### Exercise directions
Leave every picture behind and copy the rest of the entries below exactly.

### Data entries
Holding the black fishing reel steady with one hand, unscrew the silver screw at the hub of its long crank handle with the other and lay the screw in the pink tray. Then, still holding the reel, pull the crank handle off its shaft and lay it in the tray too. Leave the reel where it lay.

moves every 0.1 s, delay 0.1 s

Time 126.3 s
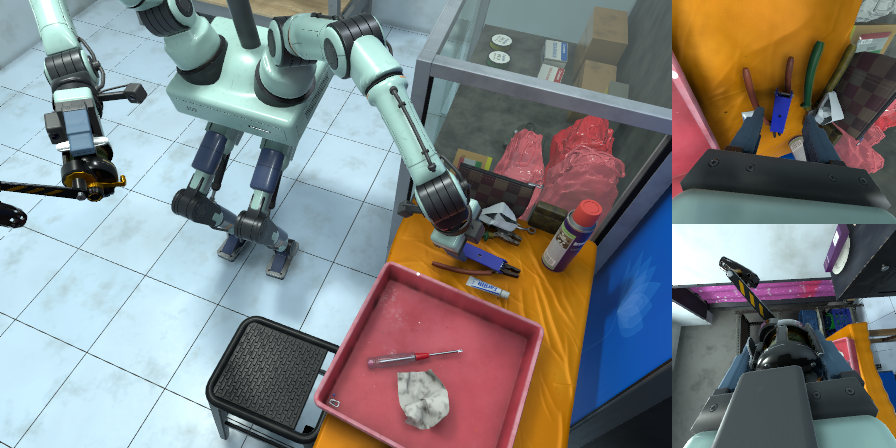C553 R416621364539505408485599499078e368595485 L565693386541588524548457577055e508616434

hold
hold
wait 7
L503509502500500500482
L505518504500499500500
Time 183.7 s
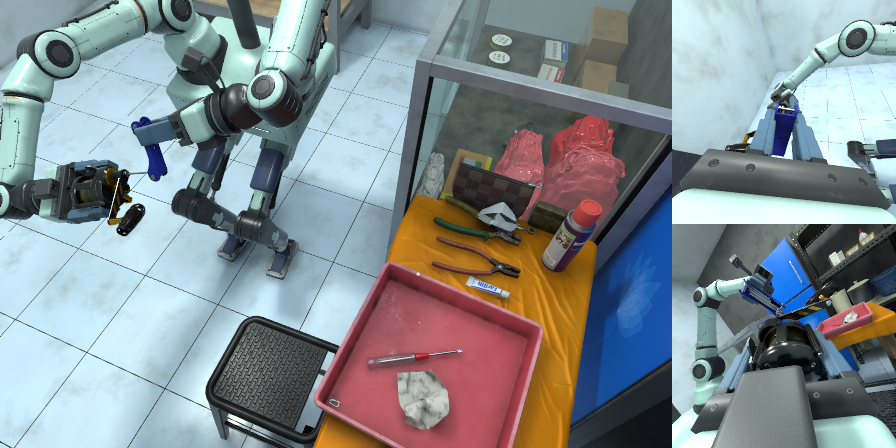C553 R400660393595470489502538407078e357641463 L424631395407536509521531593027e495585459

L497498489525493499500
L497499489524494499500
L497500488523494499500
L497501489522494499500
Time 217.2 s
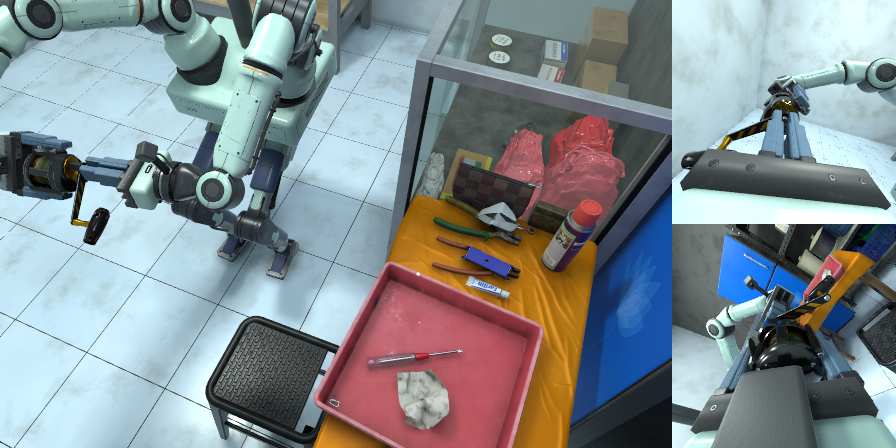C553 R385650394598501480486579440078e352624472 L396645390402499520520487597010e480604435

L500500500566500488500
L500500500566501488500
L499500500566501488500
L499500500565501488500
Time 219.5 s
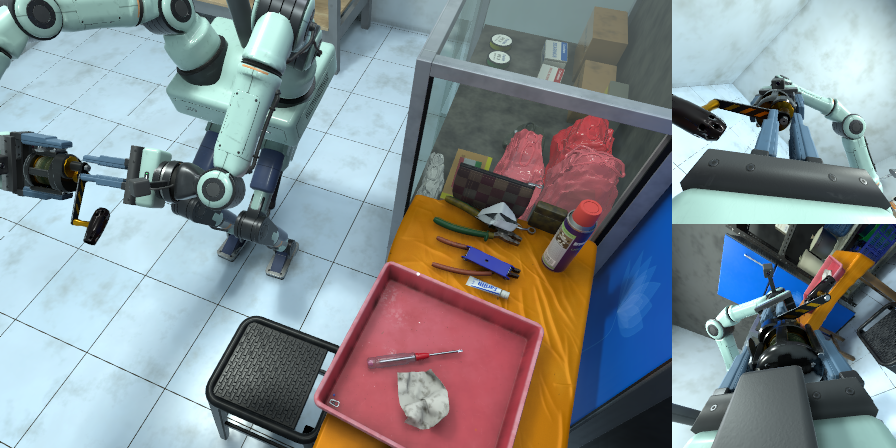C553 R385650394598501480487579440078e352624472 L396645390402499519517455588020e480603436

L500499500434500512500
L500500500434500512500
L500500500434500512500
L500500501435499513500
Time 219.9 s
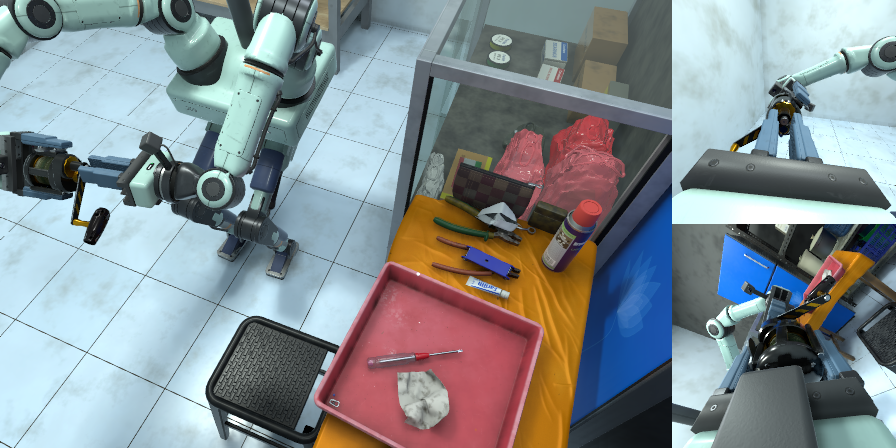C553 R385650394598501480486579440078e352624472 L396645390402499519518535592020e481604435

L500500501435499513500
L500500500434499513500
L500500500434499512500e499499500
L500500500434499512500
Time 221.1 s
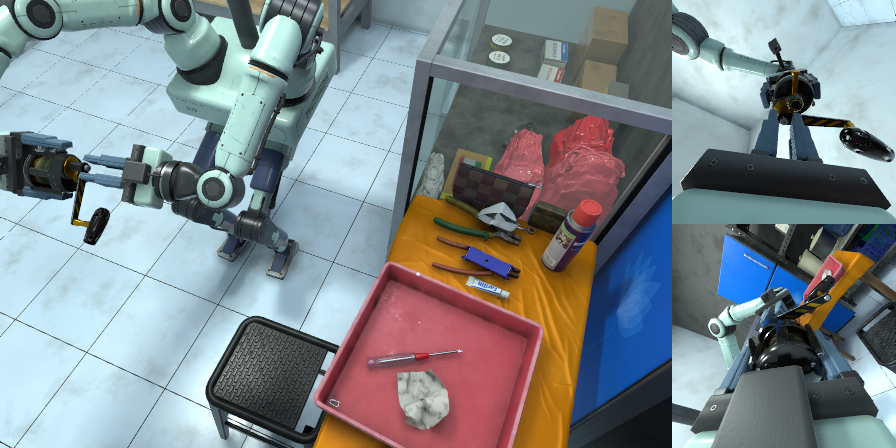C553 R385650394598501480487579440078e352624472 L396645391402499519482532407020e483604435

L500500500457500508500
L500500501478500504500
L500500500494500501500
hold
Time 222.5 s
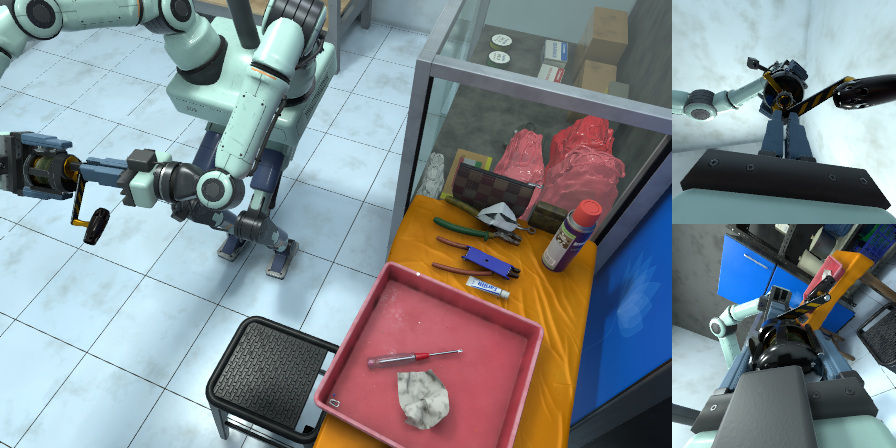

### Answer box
Holding the black fishing reel steady with one hand, unscrew the silver screw at the hub of its long crank handle with the other and lay the screw in the pink tray. Then, still holding the reel, pull the crank handle off its shaft and lay it in the tray too. Leave the reel where it lay.

moves every 0.1 s, delay 0.1 s

Time 126.3 s
C553 R416621364539505408485599499078e368595485 L565693386541588524548457577055e508616434

hold
hold
wait 7
L503509502500500500482
L505518504500499500500
Time 183.7 s
C553 R400660393595470489502538407078e357641463 L424631395407536509521531593027e495585459

L497498489525493499500
L497499489524494499500
L497500488523494499500
L497501489522494499500
Time 217.2 s
C553 R385650394598501480486579440078e352624472 L396645390402499520520487597010e480604435

L500500500566500488500
L500500500566501488500
L499500500566501488500
L499500500565501488500
Time 219.5 s
C553 R385650394598501480487579440078e352624472 L396645390402499519517455588020e480603436

L500499500434500512500
L500500500434500512500
L500500500434500512500
L500500501435499513500
Time 219.9 s
C553 R385650394598501480486579440078e352624472 L396645390402499519518535592020e481604435

L500500501435499513500
L500500500434499513500
L500500500434499512500e499499500
L500500500434499512500
Time 221.1 s
C553 R385650394598501480487579440078e352624472 L396645391402499519482532407020e483604435

L500500500457500508500
L500500501478500504500
L500500500494500501500
hold
Time 222.5 s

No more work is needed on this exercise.